3 April, 2012Italian workers reach an agreement with Alcoa to keep their enterprise in Sardinia open for one more year. Workers hope that a new owner will acquire and re-launch the site.

ITALY: Negotiations lasted more than twelve hours before an agreement was reached in the Ministry of Economic Development on March 29, 2012. Italian workers of the global giant aluminum producer Alcoa achieved a temporary reprieve. The Alcoa site in Portovesme (Sardinian province of Carbonia Iglesias) will remain up and running until the end of the year.

The deal was made thanks to a strong mobilization of workers, their unions and civil society organizations. IMF Italian affiliates Fim-Cisl, Fiom-Cgil and Uilm-Uil played a major role in the process.

The signed agreement to be approved by a vote of the workers obliges Alcoa to keep production at the enterprise until December 31, 2013. However the operations at the site will stop already after October 31, 2012, if there is no other group which will acquire the site and restart the production.

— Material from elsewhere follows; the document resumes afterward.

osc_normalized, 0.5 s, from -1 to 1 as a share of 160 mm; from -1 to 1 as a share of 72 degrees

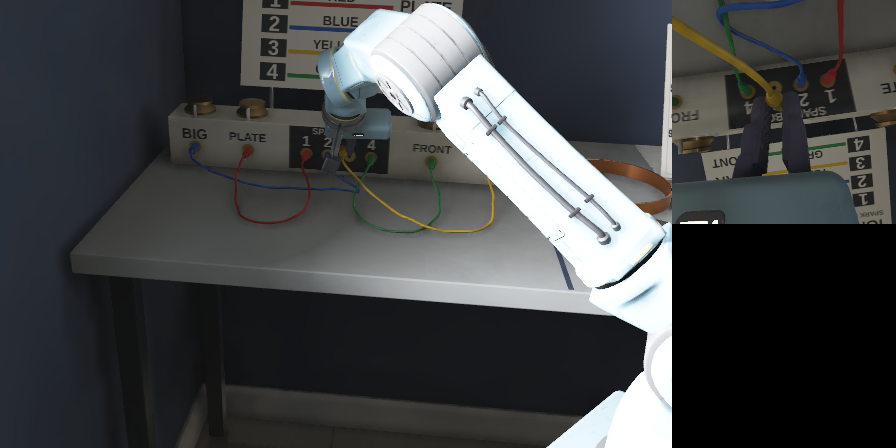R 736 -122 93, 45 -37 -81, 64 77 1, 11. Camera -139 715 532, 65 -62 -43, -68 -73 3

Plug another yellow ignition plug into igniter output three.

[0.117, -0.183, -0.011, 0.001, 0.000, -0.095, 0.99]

The government is considering different incentives for a new potential buyer including ways to find a solution for a cost effective electric energy supply.

The deal is a temporary solution and there is still a risk that the site may be closed by the beginning of 2013. 1,500 workers and their families are affected. For the Sardinia region, one of the poorest economic areas in Italy, unemployment of so many will have a devastating impact on the local community.